Towards Ultimate NMR Resolution with Deep Learning
Amir Jahangiri, Tatiana Agback, Ulrika Brath, Vladislav Orekhov
TL;DR
The paper addresses spectral resolution limits in multidimensional NMR by reframing the problem as the probability of a peak center, formalized as $P^3$. It introduces MR-Ai, a physics-inspired cross-objective neural network that maps spectra to $P^3$ and enables hyper-dimensional co-processing to boost resolution and robustness under nonuniform sampling.
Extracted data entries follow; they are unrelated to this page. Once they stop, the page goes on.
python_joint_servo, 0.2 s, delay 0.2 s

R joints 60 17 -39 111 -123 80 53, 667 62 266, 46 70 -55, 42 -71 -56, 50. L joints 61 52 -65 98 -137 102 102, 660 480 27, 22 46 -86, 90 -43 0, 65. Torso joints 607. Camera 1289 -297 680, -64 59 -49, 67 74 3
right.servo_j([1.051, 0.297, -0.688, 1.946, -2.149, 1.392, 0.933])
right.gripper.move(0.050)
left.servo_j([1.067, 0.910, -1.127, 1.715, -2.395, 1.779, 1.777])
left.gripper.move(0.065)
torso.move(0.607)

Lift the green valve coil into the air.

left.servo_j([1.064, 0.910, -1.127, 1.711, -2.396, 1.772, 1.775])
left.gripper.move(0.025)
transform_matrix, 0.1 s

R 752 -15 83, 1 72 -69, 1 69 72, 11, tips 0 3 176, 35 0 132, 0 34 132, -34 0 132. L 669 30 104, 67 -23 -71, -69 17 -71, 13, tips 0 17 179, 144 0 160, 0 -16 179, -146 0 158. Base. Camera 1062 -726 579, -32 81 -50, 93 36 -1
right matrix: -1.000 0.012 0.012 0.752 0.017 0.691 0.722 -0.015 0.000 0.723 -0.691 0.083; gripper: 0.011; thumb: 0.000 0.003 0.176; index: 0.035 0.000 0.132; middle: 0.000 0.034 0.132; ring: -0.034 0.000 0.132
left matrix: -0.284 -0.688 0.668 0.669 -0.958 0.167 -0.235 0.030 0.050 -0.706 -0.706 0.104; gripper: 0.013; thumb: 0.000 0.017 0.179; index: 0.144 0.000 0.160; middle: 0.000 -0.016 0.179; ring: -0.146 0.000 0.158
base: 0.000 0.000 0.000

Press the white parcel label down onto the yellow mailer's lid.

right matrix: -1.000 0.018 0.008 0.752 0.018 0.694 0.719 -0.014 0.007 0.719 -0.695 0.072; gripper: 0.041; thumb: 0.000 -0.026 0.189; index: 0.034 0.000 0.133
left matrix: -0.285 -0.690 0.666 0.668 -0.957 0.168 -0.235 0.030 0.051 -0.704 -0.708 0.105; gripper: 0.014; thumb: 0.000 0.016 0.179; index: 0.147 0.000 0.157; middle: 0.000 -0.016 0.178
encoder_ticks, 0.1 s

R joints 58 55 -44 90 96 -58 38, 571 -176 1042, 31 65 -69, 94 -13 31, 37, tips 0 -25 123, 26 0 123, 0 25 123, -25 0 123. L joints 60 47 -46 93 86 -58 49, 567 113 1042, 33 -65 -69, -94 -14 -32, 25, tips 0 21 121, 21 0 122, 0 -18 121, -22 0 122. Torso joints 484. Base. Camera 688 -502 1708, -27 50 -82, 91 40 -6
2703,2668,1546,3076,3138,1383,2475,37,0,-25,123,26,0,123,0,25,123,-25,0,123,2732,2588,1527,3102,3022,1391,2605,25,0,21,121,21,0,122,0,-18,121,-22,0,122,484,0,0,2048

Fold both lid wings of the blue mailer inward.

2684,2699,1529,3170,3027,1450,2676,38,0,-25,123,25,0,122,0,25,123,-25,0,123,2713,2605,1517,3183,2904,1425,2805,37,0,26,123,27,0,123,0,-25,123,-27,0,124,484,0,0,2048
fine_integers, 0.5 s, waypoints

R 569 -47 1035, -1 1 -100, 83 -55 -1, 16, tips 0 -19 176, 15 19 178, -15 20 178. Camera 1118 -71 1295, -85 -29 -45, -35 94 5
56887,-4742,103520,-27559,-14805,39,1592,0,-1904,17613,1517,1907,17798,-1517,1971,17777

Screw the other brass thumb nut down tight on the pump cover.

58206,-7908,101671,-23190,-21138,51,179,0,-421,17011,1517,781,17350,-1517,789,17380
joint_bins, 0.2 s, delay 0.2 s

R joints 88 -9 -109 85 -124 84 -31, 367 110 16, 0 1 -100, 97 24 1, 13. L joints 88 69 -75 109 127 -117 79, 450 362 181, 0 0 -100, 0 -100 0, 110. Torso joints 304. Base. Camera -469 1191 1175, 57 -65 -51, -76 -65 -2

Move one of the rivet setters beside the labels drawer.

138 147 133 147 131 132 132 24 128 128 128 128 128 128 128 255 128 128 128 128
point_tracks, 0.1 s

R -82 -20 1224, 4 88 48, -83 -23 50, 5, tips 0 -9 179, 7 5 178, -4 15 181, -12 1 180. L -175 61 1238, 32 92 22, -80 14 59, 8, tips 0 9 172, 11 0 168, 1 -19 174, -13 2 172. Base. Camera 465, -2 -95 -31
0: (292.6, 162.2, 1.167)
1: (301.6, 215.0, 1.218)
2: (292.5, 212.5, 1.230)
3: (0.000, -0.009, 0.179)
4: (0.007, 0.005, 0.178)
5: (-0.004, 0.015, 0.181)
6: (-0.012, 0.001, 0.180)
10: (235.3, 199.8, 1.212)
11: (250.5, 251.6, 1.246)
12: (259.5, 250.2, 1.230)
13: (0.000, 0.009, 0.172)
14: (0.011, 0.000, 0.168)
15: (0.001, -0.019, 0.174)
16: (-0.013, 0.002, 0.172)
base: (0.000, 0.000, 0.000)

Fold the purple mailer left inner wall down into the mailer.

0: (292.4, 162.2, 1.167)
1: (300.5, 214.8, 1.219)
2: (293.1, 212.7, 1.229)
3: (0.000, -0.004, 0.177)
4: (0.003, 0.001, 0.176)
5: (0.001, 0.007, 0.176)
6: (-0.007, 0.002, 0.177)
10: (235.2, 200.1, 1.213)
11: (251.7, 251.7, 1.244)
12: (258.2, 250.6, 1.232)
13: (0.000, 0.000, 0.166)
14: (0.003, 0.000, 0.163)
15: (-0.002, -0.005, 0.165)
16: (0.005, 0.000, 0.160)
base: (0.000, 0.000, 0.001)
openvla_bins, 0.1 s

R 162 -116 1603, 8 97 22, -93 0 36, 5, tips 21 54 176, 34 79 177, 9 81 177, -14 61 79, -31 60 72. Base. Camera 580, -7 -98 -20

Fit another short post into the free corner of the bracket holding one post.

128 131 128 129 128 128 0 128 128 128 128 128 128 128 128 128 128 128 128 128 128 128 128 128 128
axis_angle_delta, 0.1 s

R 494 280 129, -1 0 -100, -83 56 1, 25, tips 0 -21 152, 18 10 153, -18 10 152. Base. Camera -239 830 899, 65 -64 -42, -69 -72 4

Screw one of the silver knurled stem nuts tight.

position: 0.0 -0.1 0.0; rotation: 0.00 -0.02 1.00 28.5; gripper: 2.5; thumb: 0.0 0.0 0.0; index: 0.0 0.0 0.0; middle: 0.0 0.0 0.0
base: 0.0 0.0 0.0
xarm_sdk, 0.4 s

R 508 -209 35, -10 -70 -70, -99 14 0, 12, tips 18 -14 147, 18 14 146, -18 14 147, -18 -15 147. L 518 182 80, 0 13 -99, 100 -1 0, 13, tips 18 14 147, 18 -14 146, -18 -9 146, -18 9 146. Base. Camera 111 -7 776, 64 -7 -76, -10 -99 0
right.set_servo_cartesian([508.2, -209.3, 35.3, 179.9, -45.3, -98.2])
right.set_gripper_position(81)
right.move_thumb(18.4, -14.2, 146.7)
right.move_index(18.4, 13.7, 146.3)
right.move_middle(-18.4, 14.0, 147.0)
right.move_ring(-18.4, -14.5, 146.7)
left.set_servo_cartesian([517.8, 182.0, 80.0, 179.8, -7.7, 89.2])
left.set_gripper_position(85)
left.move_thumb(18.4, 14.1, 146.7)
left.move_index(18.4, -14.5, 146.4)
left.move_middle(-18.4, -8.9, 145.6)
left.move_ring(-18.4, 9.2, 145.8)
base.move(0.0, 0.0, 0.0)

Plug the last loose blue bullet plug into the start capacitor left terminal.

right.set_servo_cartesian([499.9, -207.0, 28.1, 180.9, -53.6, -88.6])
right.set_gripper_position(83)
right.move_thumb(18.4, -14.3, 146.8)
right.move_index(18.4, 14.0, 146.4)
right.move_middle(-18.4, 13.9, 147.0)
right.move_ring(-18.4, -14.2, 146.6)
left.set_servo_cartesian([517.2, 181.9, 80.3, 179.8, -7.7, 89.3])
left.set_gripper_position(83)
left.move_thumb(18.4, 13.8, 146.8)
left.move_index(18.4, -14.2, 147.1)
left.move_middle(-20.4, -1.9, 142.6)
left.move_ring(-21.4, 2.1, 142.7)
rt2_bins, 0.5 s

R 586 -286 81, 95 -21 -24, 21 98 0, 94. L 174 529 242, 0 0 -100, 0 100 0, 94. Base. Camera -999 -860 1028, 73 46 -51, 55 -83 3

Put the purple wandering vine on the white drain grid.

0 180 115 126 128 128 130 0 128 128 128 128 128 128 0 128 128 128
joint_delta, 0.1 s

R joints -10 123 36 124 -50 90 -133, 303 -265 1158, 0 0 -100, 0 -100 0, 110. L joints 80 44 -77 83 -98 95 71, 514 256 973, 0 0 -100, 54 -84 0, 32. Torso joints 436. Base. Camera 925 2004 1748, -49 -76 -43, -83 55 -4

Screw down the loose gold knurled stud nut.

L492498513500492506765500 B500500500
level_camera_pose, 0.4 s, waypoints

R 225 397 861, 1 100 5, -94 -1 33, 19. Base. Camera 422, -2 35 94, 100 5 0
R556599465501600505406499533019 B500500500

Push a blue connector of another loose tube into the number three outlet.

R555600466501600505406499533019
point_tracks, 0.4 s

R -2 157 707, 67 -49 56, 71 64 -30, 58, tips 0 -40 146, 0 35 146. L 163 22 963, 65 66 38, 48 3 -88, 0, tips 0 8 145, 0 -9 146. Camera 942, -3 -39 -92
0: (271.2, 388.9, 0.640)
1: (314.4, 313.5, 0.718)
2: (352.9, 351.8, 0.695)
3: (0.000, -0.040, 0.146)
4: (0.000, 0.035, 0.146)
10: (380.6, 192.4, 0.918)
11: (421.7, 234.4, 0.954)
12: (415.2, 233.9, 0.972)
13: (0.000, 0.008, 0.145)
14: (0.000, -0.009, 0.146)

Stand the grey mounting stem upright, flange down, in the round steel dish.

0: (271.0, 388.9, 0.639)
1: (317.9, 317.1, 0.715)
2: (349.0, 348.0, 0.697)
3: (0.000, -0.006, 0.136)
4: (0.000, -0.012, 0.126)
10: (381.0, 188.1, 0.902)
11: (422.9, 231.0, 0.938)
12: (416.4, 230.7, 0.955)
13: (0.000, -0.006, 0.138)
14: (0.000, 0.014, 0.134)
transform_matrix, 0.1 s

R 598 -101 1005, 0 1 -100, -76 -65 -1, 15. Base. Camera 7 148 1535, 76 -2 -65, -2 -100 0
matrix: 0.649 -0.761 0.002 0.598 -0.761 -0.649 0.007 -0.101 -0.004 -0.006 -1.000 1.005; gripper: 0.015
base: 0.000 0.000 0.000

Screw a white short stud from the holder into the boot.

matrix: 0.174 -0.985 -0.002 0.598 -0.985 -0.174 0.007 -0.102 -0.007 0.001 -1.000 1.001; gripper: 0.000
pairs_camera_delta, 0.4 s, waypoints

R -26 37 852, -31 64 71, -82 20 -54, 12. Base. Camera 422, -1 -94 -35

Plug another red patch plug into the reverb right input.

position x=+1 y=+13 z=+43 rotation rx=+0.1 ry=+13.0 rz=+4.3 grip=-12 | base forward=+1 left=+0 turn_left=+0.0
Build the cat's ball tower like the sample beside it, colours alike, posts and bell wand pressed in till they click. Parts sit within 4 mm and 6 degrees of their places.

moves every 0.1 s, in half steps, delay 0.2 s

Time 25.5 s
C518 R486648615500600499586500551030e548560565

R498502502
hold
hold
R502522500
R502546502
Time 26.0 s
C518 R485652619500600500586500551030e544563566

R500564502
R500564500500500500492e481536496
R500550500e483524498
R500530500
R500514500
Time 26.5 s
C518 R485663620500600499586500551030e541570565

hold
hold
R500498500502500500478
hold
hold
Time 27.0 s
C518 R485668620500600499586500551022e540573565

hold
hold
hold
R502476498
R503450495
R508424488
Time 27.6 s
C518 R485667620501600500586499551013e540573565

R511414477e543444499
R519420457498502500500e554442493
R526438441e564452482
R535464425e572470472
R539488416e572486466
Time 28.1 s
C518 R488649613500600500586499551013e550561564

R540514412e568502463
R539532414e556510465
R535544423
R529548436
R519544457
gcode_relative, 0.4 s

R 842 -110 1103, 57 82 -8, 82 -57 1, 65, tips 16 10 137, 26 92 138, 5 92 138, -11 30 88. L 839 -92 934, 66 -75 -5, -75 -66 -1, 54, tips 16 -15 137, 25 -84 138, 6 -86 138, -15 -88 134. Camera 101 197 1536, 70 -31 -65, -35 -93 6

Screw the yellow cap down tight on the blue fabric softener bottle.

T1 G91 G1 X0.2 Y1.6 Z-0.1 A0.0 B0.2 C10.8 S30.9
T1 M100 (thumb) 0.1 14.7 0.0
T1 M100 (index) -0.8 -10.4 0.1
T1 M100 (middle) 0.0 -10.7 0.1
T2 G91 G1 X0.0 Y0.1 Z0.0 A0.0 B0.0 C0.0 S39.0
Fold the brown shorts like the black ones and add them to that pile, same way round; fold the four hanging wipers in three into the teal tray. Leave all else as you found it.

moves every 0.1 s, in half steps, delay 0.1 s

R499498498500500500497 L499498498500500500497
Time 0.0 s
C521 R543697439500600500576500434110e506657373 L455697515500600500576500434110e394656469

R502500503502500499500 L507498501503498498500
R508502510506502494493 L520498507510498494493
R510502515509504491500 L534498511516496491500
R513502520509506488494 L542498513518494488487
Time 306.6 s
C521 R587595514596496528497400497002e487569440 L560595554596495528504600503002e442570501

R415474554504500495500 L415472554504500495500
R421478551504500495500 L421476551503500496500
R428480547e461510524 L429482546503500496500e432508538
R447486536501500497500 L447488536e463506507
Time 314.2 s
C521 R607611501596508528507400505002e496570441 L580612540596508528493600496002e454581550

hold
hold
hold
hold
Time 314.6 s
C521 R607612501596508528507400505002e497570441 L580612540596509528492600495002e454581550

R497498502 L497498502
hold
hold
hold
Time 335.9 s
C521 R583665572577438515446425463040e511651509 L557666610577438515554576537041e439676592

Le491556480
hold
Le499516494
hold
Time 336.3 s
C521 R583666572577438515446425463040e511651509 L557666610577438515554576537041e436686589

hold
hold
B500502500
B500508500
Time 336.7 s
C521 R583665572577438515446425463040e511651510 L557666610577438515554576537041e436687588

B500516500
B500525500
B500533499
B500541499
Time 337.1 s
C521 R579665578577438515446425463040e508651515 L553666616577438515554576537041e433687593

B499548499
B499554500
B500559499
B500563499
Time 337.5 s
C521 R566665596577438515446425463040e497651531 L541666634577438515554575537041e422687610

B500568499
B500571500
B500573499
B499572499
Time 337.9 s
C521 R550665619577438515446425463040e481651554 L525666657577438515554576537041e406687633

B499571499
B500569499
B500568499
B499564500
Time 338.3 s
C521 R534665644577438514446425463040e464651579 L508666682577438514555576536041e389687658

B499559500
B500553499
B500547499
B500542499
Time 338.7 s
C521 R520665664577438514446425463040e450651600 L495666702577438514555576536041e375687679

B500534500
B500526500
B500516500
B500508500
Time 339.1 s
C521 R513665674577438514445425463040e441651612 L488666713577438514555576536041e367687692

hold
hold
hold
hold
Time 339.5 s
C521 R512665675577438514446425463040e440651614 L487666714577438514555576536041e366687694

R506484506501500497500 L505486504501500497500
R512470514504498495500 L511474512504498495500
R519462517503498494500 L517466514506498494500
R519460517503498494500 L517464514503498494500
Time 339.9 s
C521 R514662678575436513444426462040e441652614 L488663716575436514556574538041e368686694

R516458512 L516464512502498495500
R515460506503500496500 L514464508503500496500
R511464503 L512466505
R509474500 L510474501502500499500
It defines a reference-free spectrum quality score (QSP) derived from the integral of $P^3$, and demonstrates hyper-dimensional Targeted Acquisition guided by this metric. The results show improved peak detectability, reduced spectral artifacts, and practical benefits for high-resolution NMR analysis of proteins, including 3D NUS regimes.
Abstract
In multidimensional NMR spectroscopy, practical resolution is defined as the ability to distinguish and accurately determine signal positions against a background of overlapping peaks, thermal noise, and spectral artifacts. In the pursuit of ultimate resolution, we introduce Peak Probability Presentations ($P^3$)- a statistical spectral representation that assigns a probability to each spectral point, indicating the likelihood of a peak maximum occurring at that location. The mapping between the spectrum and $P^3$ is achieved using MR-Ai, a physics-inspired deep learning neural network architecture, designed to handle multidimensional NMR spectra. Furthermore, we demonstrate that MR-Ai enables coprocessing of multiple spectra, facilitating direct information exchange between datasets. This feature significantly enhances spectral quality, particularly in cases of highly sparse sampling. Performance of MR-Ai and high value of the $P^3$ are demonstrated on the synthetic data and spectra of Tau, MATL1, Calmodulin, and several other proteins.